C’était l’hiver en Roumanie. Nous avions préparé quelques cadeaux ainsi que des sacs remplis de poulet, de produits de première nécessité, de friandises et de fruits.

Nous avons garé notre voiture dans une rue sombre, entourée de grands immeubles dans un quartier défavorisé de la ville. Je faisais équipe avec Marius, et nous avons laissé l’Esprit Saint nous guider. Nous sommes entrés dans un immeuble au hasard, avons monté les escaliers, tourné à gauche, puis à droite… jusqu’à nous retrouver devant une porte quelconque.

Nous avons frappé, attendu, puis frappé de nouveau.

Un homme a ouvert. Derrière lui, on pouvait voir une pièce vide et un petit enfant. Il nous dévisagea et, apercevant les sacs dans nos mains, il nous a demandé : « C’est ma belle-mère qui vous envoie ? » Puis, d’un ton sec, il a ajouté : « Je ne veux rien avoir à faire avec elle ! » Il s’apprêtait à refermer la porte.

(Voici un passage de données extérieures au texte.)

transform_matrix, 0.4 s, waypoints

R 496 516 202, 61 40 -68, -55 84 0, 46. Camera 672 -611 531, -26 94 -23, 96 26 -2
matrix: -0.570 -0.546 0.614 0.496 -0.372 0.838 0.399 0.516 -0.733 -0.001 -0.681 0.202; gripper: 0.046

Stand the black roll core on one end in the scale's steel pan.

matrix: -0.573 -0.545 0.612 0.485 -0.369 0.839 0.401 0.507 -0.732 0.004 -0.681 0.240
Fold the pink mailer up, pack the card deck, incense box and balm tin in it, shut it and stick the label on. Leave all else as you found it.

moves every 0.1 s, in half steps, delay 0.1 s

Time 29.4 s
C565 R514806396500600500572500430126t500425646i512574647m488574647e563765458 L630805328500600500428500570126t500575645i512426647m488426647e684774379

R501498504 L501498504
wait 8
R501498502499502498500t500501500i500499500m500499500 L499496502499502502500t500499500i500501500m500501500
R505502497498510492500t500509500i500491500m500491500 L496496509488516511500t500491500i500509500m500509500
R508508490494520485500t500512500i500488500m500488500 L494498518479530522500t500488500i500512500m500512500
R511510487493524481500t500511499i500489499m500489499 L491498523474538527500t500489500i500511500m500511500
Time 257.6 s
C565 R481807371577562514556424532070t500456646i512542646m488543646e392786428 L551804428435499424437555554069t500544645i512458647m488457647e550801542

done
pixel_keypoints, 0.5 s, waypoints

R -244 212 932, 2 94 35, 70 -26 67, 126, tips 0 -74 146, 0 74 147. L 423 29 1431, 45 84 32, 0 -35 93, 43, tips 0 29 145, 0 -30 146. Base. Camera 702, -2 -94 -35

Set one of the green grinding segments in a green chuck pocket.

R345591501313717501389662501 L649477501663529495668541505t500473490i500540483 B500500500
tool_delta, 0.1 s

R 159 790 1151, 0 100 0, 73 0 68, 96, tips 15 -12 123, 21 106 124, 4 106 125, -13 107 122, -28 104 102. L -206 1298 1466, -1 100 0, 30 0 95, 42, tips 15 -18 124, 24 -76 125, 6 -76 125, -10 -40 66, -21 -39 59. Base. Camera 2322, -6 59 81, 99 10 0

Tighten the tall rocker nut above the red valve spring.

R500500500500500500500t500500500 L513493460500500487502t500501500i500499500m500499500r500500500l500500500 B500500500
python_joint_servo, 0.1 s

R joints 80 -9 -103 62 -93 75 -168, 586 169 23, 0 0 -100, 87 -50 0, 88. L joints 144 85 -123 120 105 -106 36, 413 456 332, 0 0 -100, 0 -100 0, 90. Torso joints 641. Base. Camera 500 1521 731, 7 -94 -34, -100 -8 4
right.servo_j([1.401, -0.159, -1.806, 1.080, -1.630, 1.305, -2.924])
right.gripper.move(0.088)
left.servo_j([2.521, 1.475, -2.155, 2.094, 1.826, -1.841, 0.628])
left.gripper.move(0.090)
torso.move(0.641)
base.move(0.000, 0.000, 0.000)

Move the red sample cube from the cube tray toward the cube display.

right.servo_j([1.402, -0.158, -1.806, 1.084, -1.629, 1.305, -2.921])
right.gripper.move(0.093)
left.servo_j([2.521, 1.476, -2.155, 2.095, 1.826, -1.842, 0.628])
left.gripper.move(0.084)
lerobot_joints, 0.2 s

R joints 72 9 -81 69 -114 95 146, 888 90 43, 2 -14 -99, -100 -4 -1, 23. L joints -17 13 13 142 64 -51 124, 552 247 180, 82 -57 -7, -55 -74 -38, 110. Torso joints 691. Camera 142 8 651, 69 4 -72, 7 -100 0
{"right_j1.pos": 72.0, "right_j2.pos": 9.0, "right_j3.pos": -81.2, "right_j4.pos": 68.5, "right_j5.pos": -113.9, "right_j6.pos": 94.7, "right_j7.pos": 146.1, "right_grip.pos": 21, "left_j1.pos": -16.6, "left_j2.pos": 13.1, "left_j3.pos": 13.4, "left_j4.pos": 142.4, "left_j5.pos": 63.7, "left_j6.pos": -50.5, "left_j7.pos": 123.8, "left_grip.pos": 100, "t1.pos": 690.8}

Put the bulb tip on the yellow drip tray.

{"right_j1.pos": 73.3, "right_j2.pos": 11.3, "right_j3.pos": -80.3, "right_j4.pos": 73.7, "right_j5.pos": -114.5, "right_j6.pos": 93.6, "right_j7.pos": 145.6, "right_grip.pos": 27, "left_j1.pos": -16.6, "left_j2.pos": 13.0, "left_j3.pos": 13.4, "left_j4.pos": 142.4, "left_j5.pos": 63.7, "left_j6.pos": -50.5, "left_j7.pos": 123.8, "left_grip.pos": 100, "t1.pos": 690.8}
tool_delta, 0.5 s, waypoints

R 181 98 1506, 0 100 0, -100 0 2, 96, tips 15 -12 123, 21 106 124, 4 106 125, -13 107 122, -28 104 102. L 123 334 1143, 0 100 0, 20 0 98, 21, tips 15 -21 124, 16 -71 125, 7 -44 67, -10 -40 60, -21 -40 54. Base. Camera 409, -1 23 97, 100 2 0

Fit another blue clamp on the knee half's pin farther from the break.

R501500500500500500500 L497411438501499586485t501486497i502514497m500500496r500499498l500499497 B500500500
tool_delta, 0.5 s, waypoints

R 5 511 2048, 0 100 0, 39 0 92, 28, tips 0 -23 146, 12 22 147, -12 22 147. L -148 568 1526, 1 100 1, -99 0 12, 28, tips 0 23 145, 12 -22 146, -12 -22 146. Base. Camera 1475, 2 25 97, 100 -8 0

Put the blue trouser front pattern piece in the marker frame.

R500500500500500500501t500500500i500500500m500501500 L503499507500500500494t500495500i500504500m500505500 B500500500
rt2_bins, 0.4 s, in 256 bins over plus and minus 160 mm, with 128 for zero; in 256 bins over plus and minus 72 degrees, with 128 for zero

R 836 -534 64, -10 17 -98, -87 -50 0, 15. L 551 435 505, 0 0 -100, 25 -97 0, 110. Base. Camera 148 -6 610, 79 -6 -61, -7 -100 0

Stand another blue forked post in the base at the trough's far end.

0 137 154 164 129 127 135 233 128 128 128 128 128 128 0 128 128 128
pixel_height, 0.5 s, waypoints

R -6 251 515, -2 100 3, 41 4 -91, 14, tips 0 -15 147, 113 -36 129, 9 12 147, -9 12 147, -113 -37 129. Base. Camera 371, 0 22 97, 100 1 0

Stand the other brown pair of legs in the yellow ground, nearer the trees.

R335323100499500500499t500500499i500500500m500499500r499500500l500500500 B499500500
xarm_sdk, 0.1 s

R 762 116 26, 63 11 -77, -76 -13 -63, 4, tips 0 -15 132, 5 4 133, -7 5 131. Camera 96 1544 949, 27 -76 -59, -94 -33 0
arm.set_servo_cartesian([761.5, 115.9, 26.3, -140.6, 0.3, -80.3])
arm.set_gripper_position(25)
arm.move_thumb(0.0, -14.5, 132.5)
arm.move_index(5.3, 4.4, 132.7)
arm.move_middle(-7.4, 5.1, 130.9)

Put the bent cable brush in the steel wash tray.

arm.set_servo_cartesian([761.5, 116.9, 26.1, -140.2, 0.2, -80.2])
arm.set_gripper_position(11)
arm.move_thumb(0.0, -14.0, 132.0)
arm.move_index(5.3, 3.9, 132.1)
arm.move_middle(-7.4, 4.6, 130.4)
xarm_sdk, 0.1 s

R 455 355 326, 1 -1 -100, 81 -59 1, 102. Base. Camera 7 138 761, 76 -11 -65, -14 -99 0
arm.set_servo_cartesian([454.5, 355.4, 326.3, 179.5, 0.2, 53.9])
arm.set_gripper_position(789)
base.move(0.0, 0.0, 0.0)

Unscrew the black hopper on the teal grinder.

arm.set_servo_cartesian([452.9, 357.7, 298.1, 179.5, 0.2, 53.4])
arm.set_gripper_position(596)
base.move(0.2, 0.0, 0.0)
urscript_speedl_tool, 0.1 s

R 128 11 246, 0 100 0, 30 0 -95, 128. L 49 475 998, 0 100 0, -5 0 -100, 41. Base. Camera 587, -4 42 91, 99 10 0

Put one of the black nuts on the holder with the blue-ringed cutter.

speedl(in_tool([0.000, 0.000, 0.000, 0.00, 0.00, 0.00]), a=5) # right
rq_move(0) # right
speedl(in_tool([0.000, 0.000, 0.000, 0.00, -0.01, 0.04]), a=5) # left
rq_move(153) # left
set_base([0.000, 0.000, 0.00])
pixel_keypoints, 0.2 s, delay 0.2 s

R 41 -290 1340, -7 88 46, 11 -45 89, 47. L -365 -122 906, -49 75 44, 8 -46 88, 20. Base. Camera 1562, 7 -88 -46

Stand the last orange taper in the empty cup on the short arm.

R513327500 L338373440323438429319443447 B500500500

Nous avons eu juste le temps de lui expliquer que non, ce n’était pas cela. C’était le soir de Noël, et nous avions simplement ressenti une forte conviction de venir frapper à sa porte. Il s’est tu, puis s’est écarté pour nous laisser entrer.

La pièce était vide, avec peu de meubles et une lumière blafarde. L’atmosphère était lourde, triste. Pas de sapin, pas de joie, rien à manger sur la table.

Nous avons commencé à parler avec Bogdan, qui nous a expliqué que sa femme venait de le quitter. Il n’avait plus rien, et se sentait encore plus seul en ce soir de Noël.

Nous avons partagé avec lui des paroles de foi, dans l’espoir de réconforter son cœur brisé. Puis nous avons déposé tous les aliments sur la table, et remis les cadeaux et les friandises à sa petite fille ; son visage s’est illuminé d’un large sourire.

Assis autour de la table, nous avons parlé, ri et prié ensemble, et nous avons senti l’ambiance se transformer. La pièce s’est emplie de paix et de lumière. Ce soir-là, dans ce modeste foyer, la présence de Christ était tangible.

En repartant vers notre voiture, Marius et moi n’avons pas dit un mot. Sur le chemin du retour, alors que nous allions retrouver nos familles pour le dîner de Noël, une joie profonde remplissait nos cœurs : celle de la présence de Jésus.

Que votre Noël vous apporte cette même joie, lorsque vous partagerez le véritable sens de cette fête avec ceux qui ont besoin d’espérance — ceux que la vie a blessés, abandonnés ou laissés dans l’ombre.